Despite some of Disney’s best attempts to lift her up, the Marvel Cinematic Universe’s newest hero has so far only attracted a very limited audience. In fact, Disney+’s Ms. Marvel is setting record-low viewership stats for Marvel Studios. While dependable shills, trusted reviewers, and the diversity & inclusion advocates have proudly sung the praises of the latest MCU adaptation, it turns out that the subscribers have not responded in the way that many had hoped.
One such shill site is the Marvel Blog, who reports:
According to SambaTV- the entity that is most known for its work in tracking down the audience numbers for streaming networks and specific programs, Ms. Marvel is on track to have record-low viewership numbers for her debut series.
The most recent report on its premiere episode stated that Ms. Marvel was watched by a mere 775K households in the U.S; being the first Marvel Cinematic Universe series to not provide at least a million viewers.
Here’s the 5-day viewing data for the MCU shows as a comparison (What if…? is not in this list as only one-day viewership numbers are available):
Loki: 2.5 Million
The Falcon and the Winter Soldier: 1.8 Million
Moon Knight: 1.8 Million
WandaVision: 1.6 Million
Hawkeye: 1.5 Million
Ms Marvel: 775 Thousand (that’s less than half it’s nearest competition)

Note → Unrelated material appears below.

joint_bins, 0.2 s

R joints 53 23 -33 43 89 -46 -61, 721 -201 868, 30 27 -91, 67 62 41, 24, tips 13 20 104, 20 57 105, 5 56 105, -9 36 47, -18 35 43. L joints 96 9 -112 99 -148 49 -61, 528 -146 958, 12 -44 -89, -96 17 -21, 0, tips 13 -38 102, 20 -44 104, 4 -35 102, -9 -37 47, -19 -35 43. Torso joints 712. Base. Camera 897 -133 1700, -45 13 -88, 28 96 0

Another dependable Disney cheerleader,The Direct went to great lengths to explain the cause of such shockingly low viewership:
One of the biggest factors going against Ms. Marvel that none of Marvel’s other outings had to deal with is competition. Currently, the Star Wars series Obi-Wan Kenobi has its new installments premiering on the same day and time. So, not only does it have competition, but it’s going against Ewan McGregor’s fan-favorite character, whose show debuted with 2.14 million viewers during that same window of time. The game was rigged from the start.
Despite these numbers, it’s important not to correlate the audience size and quality; they’re not mutually exclusive. Many have declared Ms. Marvel to be one of their favorite MCU series to date, despite the immature review-bombing taking place and low-scoring performance.
Seeing that the upcoming Andor and She-Hulk will both overlap as well, these lower audience numbers could become the norm. Many feel Disney should consider releasing Marvel and Star Wars content on different days, which would help each project perform better and remain part of the internet conversation for longer.
First of all, review bombing won’t impact viewership on a subscription platform. If people are interested in a show, and they have a subscription to Disney+, they’re going to watch it. And Disney+ currently boasts 137 million subscribers, so the 2 million or so people that watched Obi-Wan Kenobi left 135 million other viewers to watch Ms. Marvel. Less than one million bothered to tune in. And is the Direct is going to measure numbers on a 5-day viewership window, how does a same day and time release of Obi-Wan Kenobi have any impact? These shows clock in at around 40 minutes in length, and they are on-demand rather than live, so you can literally watch it at your leisure.
Richard Meyer dives into the demographics a bit and explains why these TV shows’ relationship to the movies is the key to why some are more popular than others. He also explains that they’re formulaic, and will see diminishing returns as they appeal to a shrinking, niche market.
Eric D. July exposes what these shill sites won’t admit; no one is interested in this character, and hence, this TV show.
Wes Daugherity also dove into the numbers and presents solid reasons why no one is tuning in:
Blaming the customer, bad marketing, racist trolls, or review bombers for the overall general lack of interest in this show, or this character (her comic book series has been rebooted nearly a dozen times already for low sales), or the character she idolizes (Captain Marvel), is the one of the biggest mistakes Disney and Marvel could make. These studios need a hard course correction, or they can expect more diminishing returns.